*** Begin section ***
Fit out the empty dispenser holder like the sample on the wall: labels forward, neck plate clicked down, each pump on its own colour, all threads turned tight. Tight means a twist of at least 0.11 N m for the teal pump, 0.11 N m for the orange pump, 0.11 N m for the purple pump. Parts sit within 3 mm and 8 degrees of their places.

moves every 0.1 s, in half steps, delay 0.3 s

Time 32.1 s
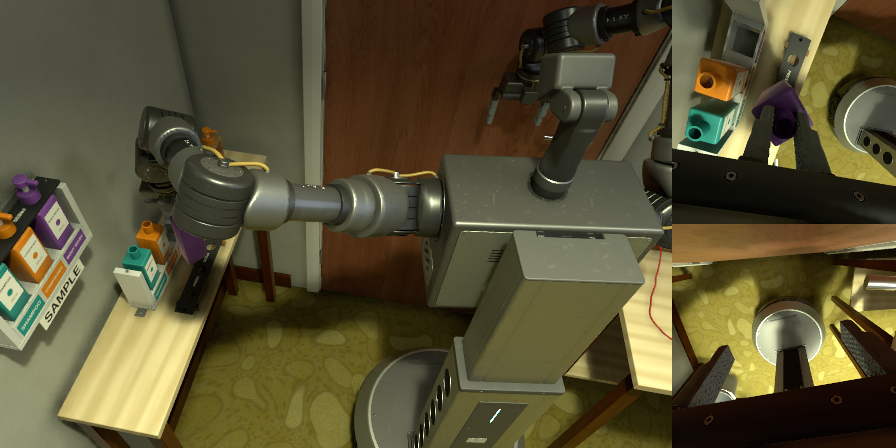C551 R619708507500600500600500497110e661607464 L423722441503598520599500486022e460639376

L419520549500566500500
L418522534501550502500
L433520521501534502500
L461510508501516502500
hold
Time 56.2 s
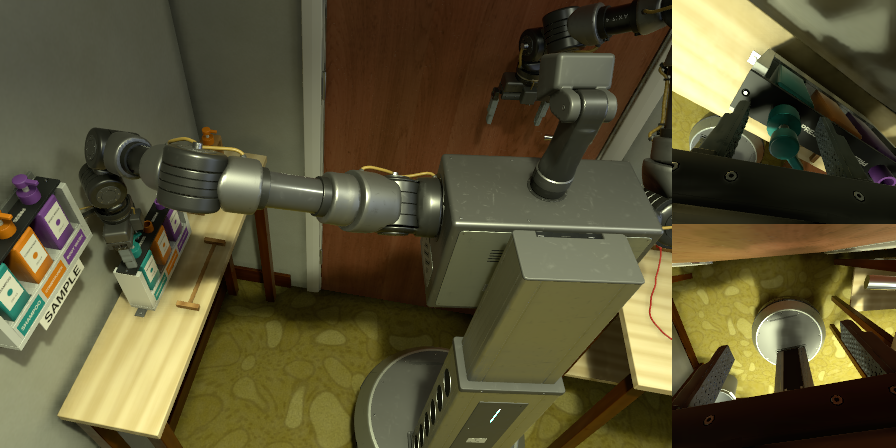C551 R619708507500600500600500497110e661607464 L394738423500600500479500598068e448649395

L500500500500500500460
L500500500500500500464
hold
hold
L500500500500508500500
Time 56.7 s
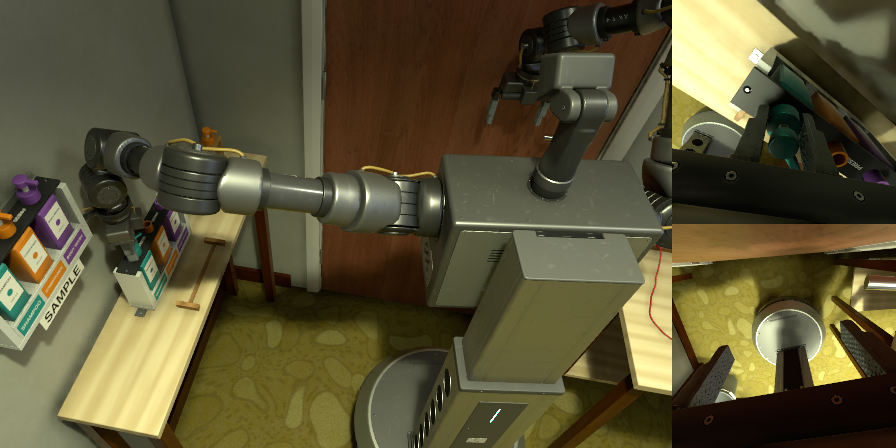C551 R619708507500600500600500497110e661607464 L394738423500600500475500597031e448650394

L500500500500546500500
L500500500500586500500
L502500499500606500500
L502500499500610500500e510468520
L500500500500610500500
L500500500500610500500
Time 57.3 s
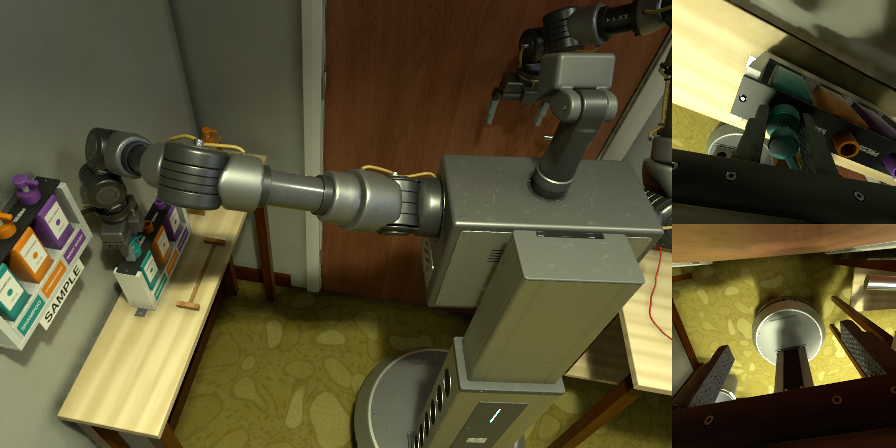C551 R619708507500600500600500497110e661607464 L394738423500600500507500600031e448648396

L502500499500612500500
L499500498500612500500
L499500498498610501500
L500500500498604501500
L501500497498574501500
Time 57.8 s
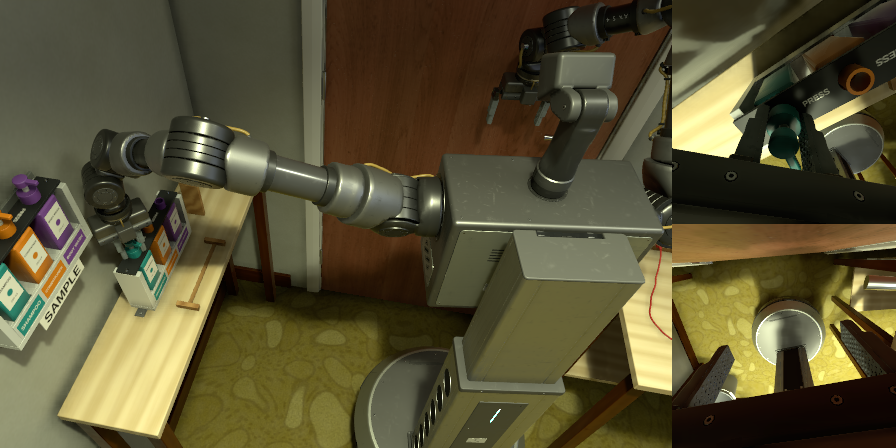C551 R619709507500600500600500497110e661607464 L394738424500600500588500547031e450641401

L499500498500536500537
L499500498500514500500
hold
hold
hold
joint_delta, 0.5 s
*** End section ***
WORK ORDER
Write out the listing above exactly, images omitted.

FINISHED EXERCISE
Fit out the empty dispenser holder like the sample on the wall: labels forward, neck plate clicked down, each pump on its own colour, all threads turned tight. Tight means a twist of at least 0.11 N m for the teal pump, 0.11 N m for the orange pump, 0.11 N m for the purple pump. Parts sit within 3 mm and 8 degrees of their places.

moves every 0.1 s, in half steps, delay 0.3 s

Time 32.1 s
C551 R619708507500600500600500497110e661607464 L423722441503598520599500486022e460639376

L419520549500566500500
L418522534501550502500
L433520521501534502500
L461510508501516502500
hold
Time 56.2 s
C551 R619708507500600500600500497110e661607464 L394738423500600500479500598068e448649395

L500500500500500500460
L500500500500500500464
hold
hold
L500500500500508500500
Time 56.7 s
C551 R619708507500600500600500497110e661607464 L394738423500600500475500597031e448650394

L500500500500546500500
L500500500500586500500
L502500499500606500500
L502500499500610500500e510468520
L500500500500610500500
L500500500500610500500
Time 57.3 s
C551 R619708507500600500600500497110e661607464 L394738423500600500507500600031e448648396

L502500499500612500500
L499500498500612500500
L499500498498610501500
L500500500498604501500
L501500497498574501500
Time 57.8 s
C551 R619709507500600500600500497110e661607464 L394738424500600500588500547031e450641401

L499500498500536500537
L499500498500514500500
hold
hold
hold
joint_delta, 0.5 s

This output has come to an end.